Expand to download preprocessed data for sequences in the paper:

Each sequence is about 1.7 GB compressed and 2.3GB uncompressed.

To unzip preprocessed data:

mkdir database/processed
cd database/processed
unzip {path_to_downloaded_zip}
cd ../..

Demo

This example shows how to reconstruct a human from a monocular video. To begin, download preprocessed data above or process your own videos.

Training neural fields

To optimize a body model given an input monocular video:

python lab4d/train.py --num_rounds 240 --imgs_per_gpu 96 --seqname {data_sequence_name} --logname {name_of_this_experiment}

On a 4090 GPU, 240 optimization rounds should take ~8-9 hours. Checkpoints are saved to logdir/{seqname}-{logname}. For faster experiments, you can pass --num_rounds 40 to train a lower-quality model that's not fully converged yet.

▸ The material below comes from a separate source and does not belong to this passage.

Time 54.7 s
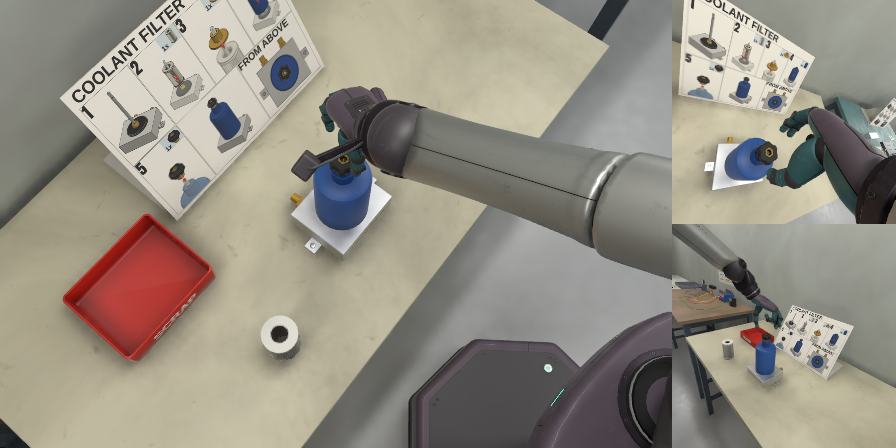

The training command above assumes 24GB of GPU memory. Expand if you have 10GB GPU memory:

python lab4d/train.py --num_rounds 240 --imgs_per_gpu 32 --grad_accum 3 --seqname {data_sequence_name} --logname {name_of_this_experiment}
Expand for a description of checkpoint contents:

logdir/{seqname}-{logname}
  - ckpt_*.pth         => (Saved model checkpoints)
  - metadata.pth       => (Saved dataset metadata)
  - opts.log           => (Command-line options)
  - params.txt         => (Learning rates for each optimizable parameter)
  - uncertainty/*.npy  => (Per-pixel uncertainty cache for weighted pixel sampling during training)
  - *-fg-gauss.ply     => (Body Gaussians over all optimization iterations)
  - *-fg-proxy.ply     => (Body shape and cameras over all optimization iterations)
  - *-fg-sdf.ply       => (Deformation fields range of influence over all optimization iterations)

Exporting meshes

To extract time-consistent meshes, and render the shape and body+clothing Gaussians:

python lab4d/export.py --flagfile=logdir/{seqname}-{logname}/opts.log

Results are saved to logdir/{seqname}-{logname}/export_0000.

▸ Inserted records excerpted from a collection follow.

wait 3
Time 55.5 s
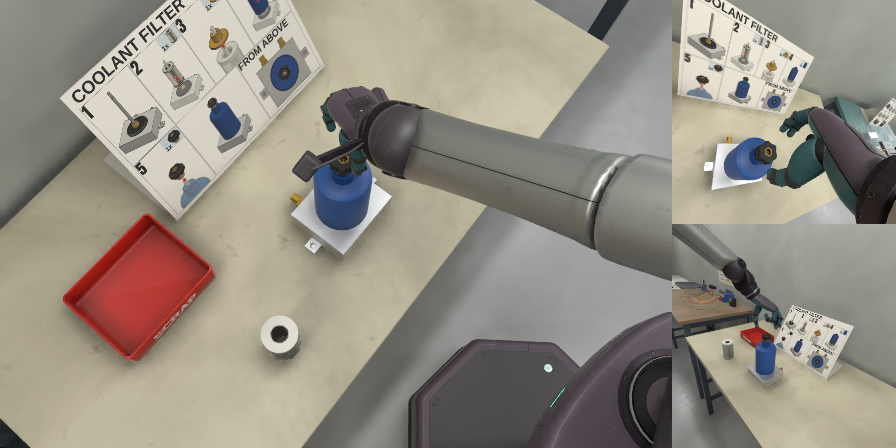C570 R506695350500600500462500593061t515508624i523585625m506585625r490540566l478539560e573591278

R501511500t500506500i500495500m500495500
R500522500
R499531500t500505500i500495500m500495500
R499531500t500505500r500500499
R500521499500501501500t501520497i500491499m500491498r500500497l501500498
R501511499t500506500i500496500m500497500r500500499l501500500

The output directory structure is as follows:

logdir/{seqname}-{logname}
  - export_0000
      - render-shape-*.mp4     => (Rendered time-consistent body shapes)
      - render-boneonly-*.mp4  => (Rendered body+clothing Gaussians)
      - render-bone-*.mp4      => (Body+clothing Gaussians, overlaid on top of body shape)
      - fg-mesh.ply            => (Canonical shape exported as a mesh)
      - camera.json            => (Saved camera intrinsics)
      - fg
          - bone/*.ply         => (Time-varying body+clothing Gaussians, exported as meshes)
          - mesh/*.ply         => (Time-varying body shape, exported as time-consistent meshes)
          - motion.json        => (Saved camera poses and time-varying articulations)
  - renderings_proxy
      - fg.mp4                 => (Birds-eye-view of cameras and body shape over all optimization iterations)
Expand for scripts to visualize the canonical shape, deformation by body Gaussians only, or deformation by clothing Gaussians only:

python lab4d/export.py --flag canonical --flagfile=logdir/{seqname}-{logname}/opts.log
python lab4d/export.py --flag body_only --flagfile=logdir/{seqname}-{logname}/opts.log
python lab4d/export.py --flag cloth_only --flagfile=logdir/{seqname}-{logname}/opts.log

Rendering neural fields

To render RGB, normals, masks, and the other modalities described below:

python lab4d/render.py --flagfile=logdir/{seqname}-{logname}/opts.log

On a 4090 GPU, rendering each frame at 512x512 resolution should take ~20 seconds. Results are saved to logdir/{seqname}-{logname}/renderings_0000. For faster rendering, you can render every N-th frame by passing --stride <N> above.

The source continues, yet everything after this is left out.